Here are the trace plots of the grand intercepts (and a few other covariates) after running 1,000 warmups and 1,000 iterations for three chains. No convergence, and seemingly pretty high autocorrelation. Any suggestions about how to get the model to converge?
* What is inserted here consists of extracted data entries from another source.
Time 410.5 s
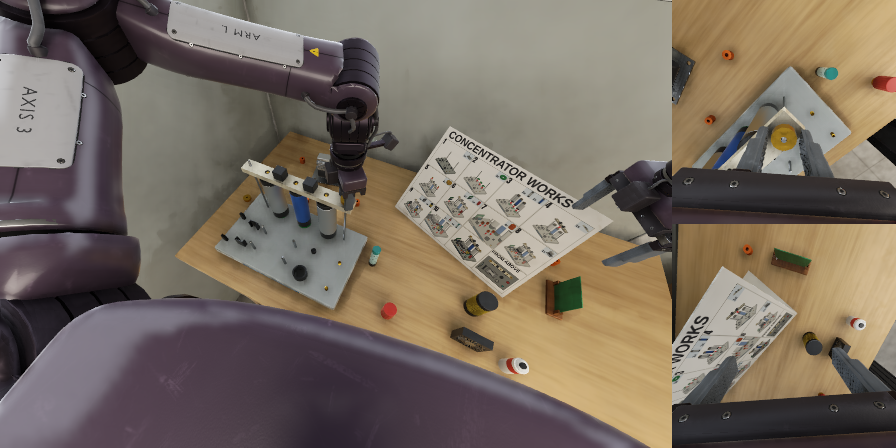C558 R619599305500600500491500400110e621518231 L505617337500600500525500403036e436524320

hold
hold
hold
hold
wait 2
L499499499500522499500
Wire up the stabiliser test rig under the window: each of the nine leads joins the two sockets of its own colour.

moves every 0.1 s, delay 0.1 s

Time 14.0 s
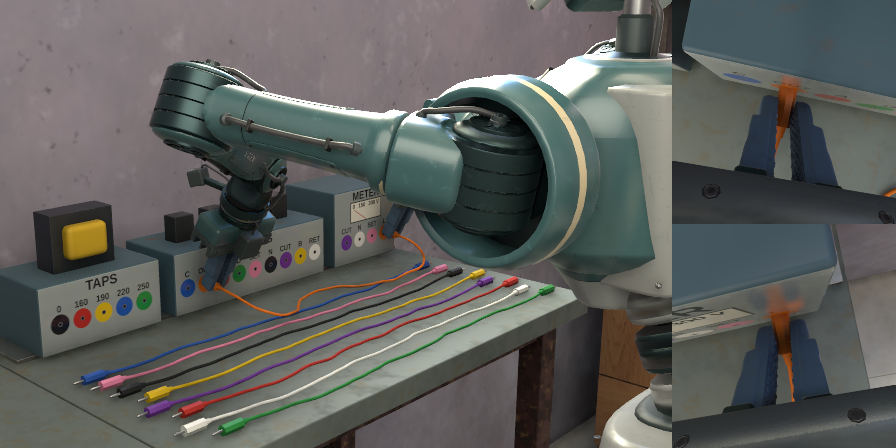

Some thoughts:

• Am I even specifying the model correctly?
• I could make the intercept priors more informative. I’m reluctant to do this, because I really don’t have strong prior beliefs. But maybe there is a way to do this in a way that won’t bias the model?
• I could run for more warmup or more iterations. But nothing about the traceplot makes me think even a very long run time will get me there.
• I could thin the chain, but again, that doesn’t look promising, and also I gather that for HMC this is generally not that helpful.
• I could allow for multilevel age slopes (right now just the intercept is multilevel). This would add many more parameters of course, but I gather that sometimes a more complex model actually converges faster because it fits the data better.
• I could go back to the drawing board and consider whether this is really an appropriate model for the data.

Thanks

Start with the simplest thing you can think of. If you’re having to answer all those questions simultaneously, then we’re a bridge too far into this model.

What does the mixture here represent?